What if it weren't so? What if Freud was wrong (as most scientists in the field of psychology now actually believe)? What if we took another look at instinct and feeling—redefined them and reexperienced them, in the context of a whole-person and whole-personality view of the self? What if we finally stopped shoving Intellect out naked and alone onto the stage of Life (and of politics, government, and journalism), and instead invited it back into a collegial relationship with feeling and instinct? What if we re-discovered our animal nature, which science insists is our phylogenetic endowment? And what if we viewed that animal nature as the gift that it truly is, rather than a burden to be carried and perpetually compromised or repressed?

I don't think that Joseph Goebbels would have agreed at all with the old Jedi knight who asked us to live in the moment and to trust our feelings. I suspect he would have put that Jedi on the first train to Auschwitz; because he would have recognized that people who trust their feelings, who allow their instincts some play in life, are not plotters, Empire-builders, and power-brokers; nor are they likely to be submissive to those who are.

But you know that already, Mr. Lapham: I know you know it. You work with people every day who are deeply in touch with their feelings, their instincts—indeed, those natural gifts are their bread and butter as creative artists. They understand the difference between feeling and emotion; they know that feeling is information from the invisible realm that leads the intellect into the verdant inner places where insight blooms into expression.

But you got confused about it, and made a grave error. Again, you know better than most that this is not a quibble over semantics—that's the kind of vapid rationalization that you were attempting to expose in your essay about the Bush Empire and its patsy media horde. Another election was probably rigged; and on the heels of that offense came even viler crimes against both democracy and humanity. These are the crimes that your magazine, its writers and journalists, work to reveal; these are the crimes that are confidentially smothered into ignorance by the mass media Corporate Estate.

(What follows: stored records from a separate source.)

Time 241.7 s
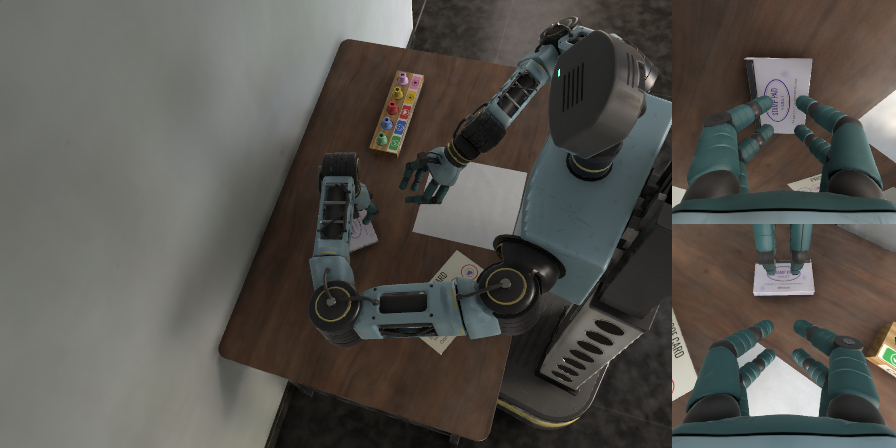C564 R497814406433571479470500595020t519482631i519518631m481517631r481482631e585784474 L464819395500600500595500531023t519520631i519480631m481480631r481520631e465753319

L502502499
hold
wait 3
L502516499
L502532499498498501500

So I would suggest that you have another look at that essay and—dare I suggest it—consult your feelings, and maybe even your instincts, to see what they may have to tell you (indeed, what they have told you before) about the true relationship between the human heart, the creative impulse, and the mission of exposing the depredations of Empire. I can assure you that those crimes of corporate government have more to do with the plotting, scheming calculations of a lonely and power-drunk Intellect than with the natural pulse of our animal phylogeny.

I think if you try that simple exercise, you will find that Nazism, and all forms of tyranny and Empire-building, are about the dogmatic manipulation and misshaping of human feeling. They survive and persist in their oppressions not through appealing to people's instincts, but rather by numbing our capacity to sense the currents of our true nature. To follow the metaphor of your essay, Mr. Lapham, I would add that the sleep in which we are now trapped as a culture is the sleep of a cold and hypnotic calculation that pushes and inflames human instincts until, like soldiers at Abu Ghraib or Gitmo, they have mutated into the ego-emotions that turn a democractic society into a brutal sink of corruption where, as you point out, "all questions of truth are converted into questions of power."